Peu de temps après l’Infante revenait et faisait les premiers pas dans le piège qui commençait jà à se refermer…
Bloodwen
Je passais la porte de la demeure sans crainte, bien qu’encore impressionnée, malgré ma précédente visite. Je venais de quitter mon ami et protecteur qui m’avait rassuré en me disant que si mon hôte était un homme d’Eglise, il serait forcément gentil et c’est avec une courtine luxueuse et un tin whistle dans les bras que je me présentais chez mon nouvel ami afin de manger avec lui avant de partir sur la route avec ma nouvelle famille.
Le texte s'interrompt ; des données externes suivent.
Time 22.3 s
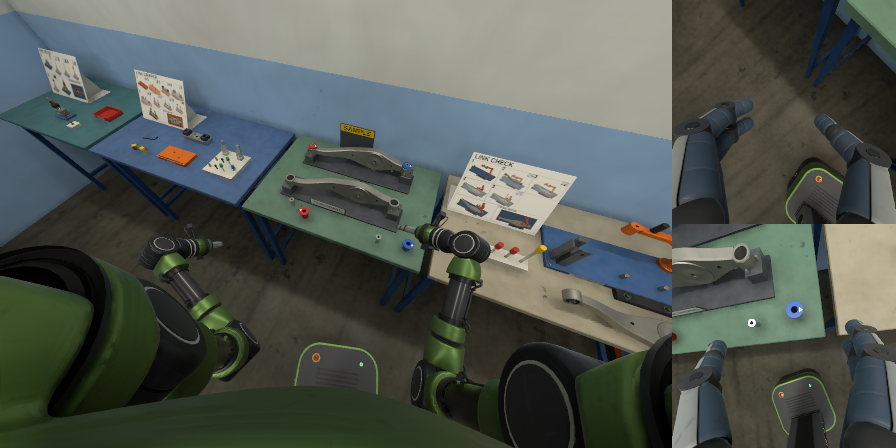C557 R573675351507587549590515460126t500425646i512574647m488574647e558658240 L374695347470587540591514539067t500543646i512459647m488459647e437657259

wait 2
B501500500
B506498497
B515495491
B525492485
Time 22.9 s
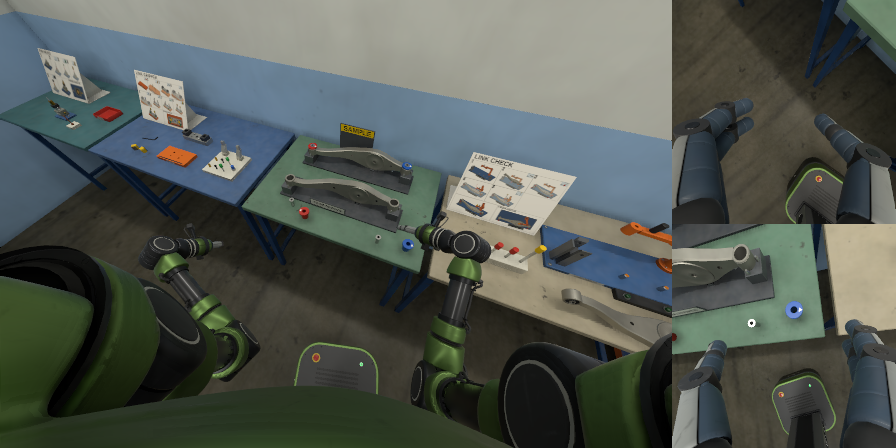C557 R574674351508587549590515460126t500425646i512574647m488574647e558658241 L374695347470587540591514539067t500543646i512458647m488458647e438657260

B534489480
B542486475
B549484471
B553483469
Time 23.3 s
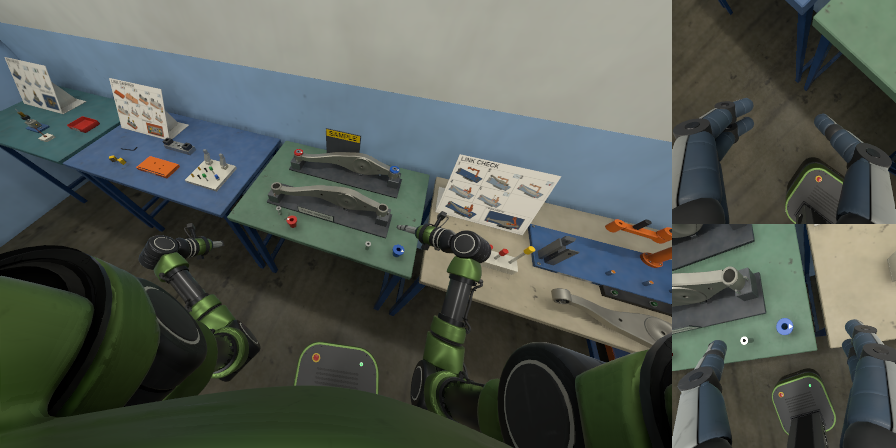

Les nombreuses rencontres amicales que j’avais faites au cours de mon voyage avaient émoussées ma méfiance naturelle et, sous ma capuche, mon regard se faisait moins craintif. Le moine m’avait attirée avec la promesse d’un bon repas et de chaleur. Mon corps mal nourrit et en pleine croissance me réclamant toujours plus de nourriture, je n’avais pas pu résister, d’autant que l’homme m’avait aussi donné l’assurance d’un feu, et parlé d’un Très-Haut qui m’intriguait beaucoup.

Toute à mon bonheur nouvellement acquis, je me laissais enivrée par l’odeur de cuisine qui embaumait l’air et m’approchait du feu, comme un papillon irrésistiblement attiré par la lumière. Je n’avais pourtant pas si froid, couverte que j’étais de ma vieille cape, et du large manteau qui me recouvrait lourdement. Mes pieds étaient également bien protégés par mes chausses trop grandes et la courtine parachevait ainsi que mon inséparable capuche. Si bien que je donnais l’impression d’être bien plus épaisse que je ne l’étais en réalité, quasi-squelettique sous ma chemise neuve offerte quelques jours plus tôt.

Sous ma cape, je me servais d’un bout de corde et des reste de la chemise sale que j’avais portée pendant des années pour stocker tous les dons que j’avais reçus, soit deux dagues, un cheval de bois, une effigie de licorne et bien sûr, mon jolie poupée Mary. J’avais beaucoup perdue de ma réserve depuis ma rencontre avec Eamon, et émerveillée par ma découverte de la musique, je déposais la courtine et montrait fièrement l’instrument à mon hôte.

Regardez, Eamon me l’a donné ça fait du joli bruit.


Et, joignant le geste à la parole, je me mis à souffler dans l’embout en bouchant les trous et en levant un doigt aléatoirement, faisant varier le son comme je l’avais appris un peu plus tôt dans la soirée. Je cessais rapidement cependant, craignant d’abimer mon si joli cadeaux.

Tandis que le moine me servait à manger, ma poupée placée sur mes genoux, je lui racontais que j’allais partir en voyage avec ma famille, et qu’ils avaient promis qu’ils prendraient soin de moi. Qu’ils m’apprendraient à lire, à écrire, à tirer à l’arc, à manier la dague, et que d’ailleurs, j’en avais deux, que je posais sur la table pour lui montrer. Je n’avais bien sûr aucune idée de ce à quoi cela pouvait servir, et n’avait pas confiance que je me mettais en danger. Après tout, ne m’avait-on pas promis que plus rien de mauvais ne m’arriverait ? Que je verrais la mer, et que je serais heureuse et à l’abri auprès d’Eamon ?

Bercée par ces douces illusions, je dévorais la soupe, les yeux brillants de bien-être sous ma capuche, insensible à la menace qui se dissimulait sous la bure.